I wanted to be connected as soon as the application started, so I created a "creationComplete" event handler and put the Consumer.subscribe() method in there. I figured that I might as well also move the invocation of the WebService that populates the DataGrid in there as well. This way there will be data available to select once the application starts.
public function doCreationComplete( event:Event ):void {
consumer.subscribe();
svcCatalog.send();
}
That's all there was too it!

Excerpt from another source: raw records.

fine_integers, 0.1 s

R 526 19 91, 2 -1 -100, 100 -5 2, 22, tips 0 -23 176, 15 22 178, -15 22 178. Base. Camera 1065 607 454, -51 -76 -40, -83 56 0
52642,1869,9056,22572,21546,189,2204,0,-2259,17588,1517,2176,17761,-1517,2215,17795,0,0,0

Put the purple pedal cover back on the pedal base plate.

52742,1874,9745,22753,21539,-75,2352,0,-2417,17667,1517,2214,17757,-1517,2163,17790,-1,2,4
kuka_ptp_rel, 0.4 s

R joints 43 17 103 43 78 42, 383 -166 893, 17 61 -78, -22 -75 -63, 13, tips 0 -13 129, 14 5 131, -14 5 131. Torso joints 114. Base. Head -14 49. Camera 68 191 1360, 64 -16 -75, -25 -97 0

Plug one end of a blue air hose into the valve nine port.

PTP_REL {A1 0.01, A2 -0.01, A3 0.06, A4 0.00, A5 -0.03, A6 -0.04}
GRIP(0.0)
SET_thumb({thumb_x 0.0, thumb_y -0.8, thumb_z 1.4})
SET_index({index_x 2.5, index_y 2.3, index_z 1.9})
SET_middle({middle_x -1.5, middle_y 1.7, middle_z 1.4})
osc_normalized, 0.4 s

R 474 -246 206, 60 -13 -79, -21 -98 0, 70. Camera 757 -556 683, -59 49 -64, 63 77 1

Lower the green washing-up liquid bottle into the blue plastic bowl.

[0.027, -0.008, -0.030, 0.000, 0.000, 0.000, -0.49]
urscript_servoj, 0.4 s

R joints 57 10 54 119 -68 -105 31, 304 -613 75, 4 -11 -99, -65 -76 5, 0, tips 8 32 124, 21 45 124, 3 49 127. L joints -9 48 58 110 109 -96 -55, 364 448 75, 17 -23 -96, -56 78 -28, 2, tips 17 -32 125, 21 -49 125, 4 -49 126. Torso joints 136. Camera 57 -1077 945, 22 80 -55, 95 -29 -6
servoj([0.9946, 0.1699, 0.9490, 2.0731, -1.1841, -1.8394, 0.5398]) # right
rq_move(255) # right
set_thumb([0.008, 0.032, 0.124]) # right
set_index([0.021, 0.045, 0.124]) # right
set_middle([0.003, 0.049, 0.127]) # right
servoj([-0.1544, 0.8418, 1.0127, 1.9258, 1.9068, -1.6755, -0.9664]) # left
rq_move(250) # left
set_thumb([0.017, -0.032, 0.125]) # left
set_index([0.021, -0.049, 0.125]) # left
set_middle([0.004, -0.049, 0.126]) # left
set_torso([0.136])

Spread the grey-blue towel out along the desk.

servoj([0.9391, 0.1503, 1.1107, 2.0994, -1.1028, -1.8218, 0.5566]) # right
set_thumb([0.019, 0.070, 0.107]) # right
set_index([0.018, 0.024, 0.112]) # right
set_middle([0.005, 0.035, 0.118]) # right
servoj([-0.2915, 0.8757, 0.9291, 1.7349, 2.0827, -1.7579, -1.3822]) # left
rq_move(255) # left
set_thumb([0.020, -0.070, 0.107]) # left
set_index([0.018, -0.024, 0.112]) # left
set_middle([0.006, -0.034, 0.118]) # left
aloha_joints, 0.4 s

Even with my verbose style of coding (I just can't seem to shake the 80 column thing from COBOL), it took all of 40 lines of code. That includes loading a web service into a DataGrid and real-time collaboration across connected clients. Of course I get all the yummy goodness of the Flex Framework 2 as well, such as resizing and reordering DataGrid columns too. Wow! Certainly there must be more to it than this!? Whatever shall I tell my boss that I was doing for the half-day I was out skiing? Oh, well. (smile)
It was a fun little example for me to build, and the source is available as well. I did make one change for portability in that I swapped out the WebService for an HTTPService to an XML file. Other than that all the details remain the same. Enjoy!
Posted by khoyt at February 16, 2006 03:17 PM
Comments
I'd love to see more (hi res) video tutorials. there's so much to learn and to understand regarding Flex2 and AS3.
cheers,
w.
Posted by: Wax at February 17, 2006 11:49 PM
More FES examples will be great
e.g. basic ones like showing how to do a chat app which shows all the currently logged in users when u first log on to the app etc.
cheers
Posted by: pk_wasp at February 18, 2006 11:13 AM
Hi,
i was trying the above example
Error MSG: Server root is invalid. Could not locate flex-config.xml.
Pls help me out.
Posted by: srinath at February 28, 2006 05:36 AM
How can i get the value of a cell of the Grid without knowing the column name? I want to get for example, the cell in 2nd row 3rd column.